Something rankles about Quiggin’s plainspoken conclusion, despite the able history of ideas and the enjoyable skewering of some disingenuous beliefs. His book doesn’t seem to take its lovely, lurid starting point as anything more than a hook. There is a rich tradition of zombies as figures of capitalism, perhaps most gloriously in George Romero’s film Dawn of the Dead. Lumbering automatons stripped down to the most ingrained habits, his living dead recall nothing but ceaseless consumption. They can only return to the mall’s torpid palace of commodities: they are blank, mindless, their arms outstretched for sustenance. The disease that has captured them is not a local phenomenon; as with countless other versions of the allegory, it is everywhere. Dawn of the Dead was made in 1978 and cannot be adduced either to the Keynesian or neoliberal era; it is not a withering critique of one importunate variant of modern economics but a total allegory.

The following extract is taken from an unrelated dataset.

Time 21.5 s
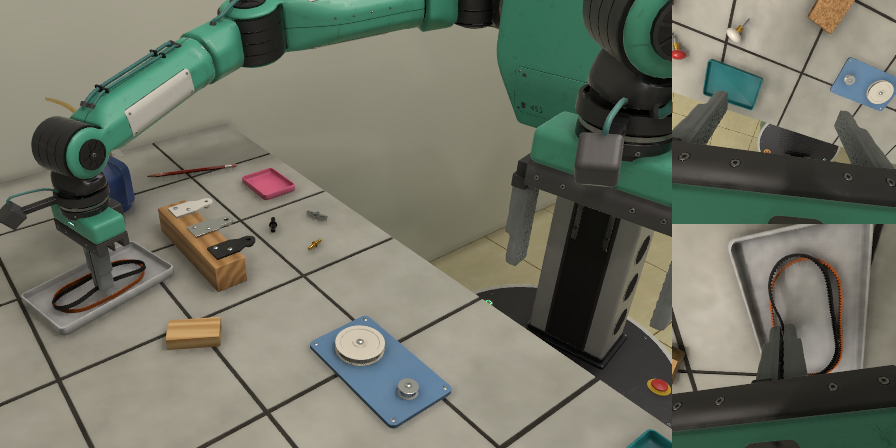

Quiggin misses this. Indeed, it verges on intellectual malpractice that the fifteen pages of references running up through 2010 do not include Chris Harman’s 2009 book, Zombie Capitalism: Global Crisis and the Relevance of Marx. It is not Harman’s provocative text but the specter it represents that Quiggin must suppress: the possibility that the zombie arises from capitalism itself. Such scope is foreclosed. The entirety of Quiggin’s historical presentation reduces to an alternation between two recent and closely related modes, which have together prevailed for less time than my mother has been alive. It is a glaring omission to leave unexplored the fact that the conditions under which Keynesianism thrived—a historically high rate of profit, driven by an unchallenged imperial leader—no longer obtain, and do not seem on the verge of returning, for reasons that have very little to do with the stinginess of Obama’s stimulus or the dearth of WPA-inspired work programs. Those are ways of treating the symptoms; they are far from a diagnosis, much less a cure. In such circumstances, a reversion to Keynesianism is somewhere between a tactical retreat and wishful thinking writ large. But the intrinsic flaw of the book is that Quiggin is unwilling to apply his analytic frame to the larger picture, to wonder whether his most basic assumptions might themselves be due at the boneyard.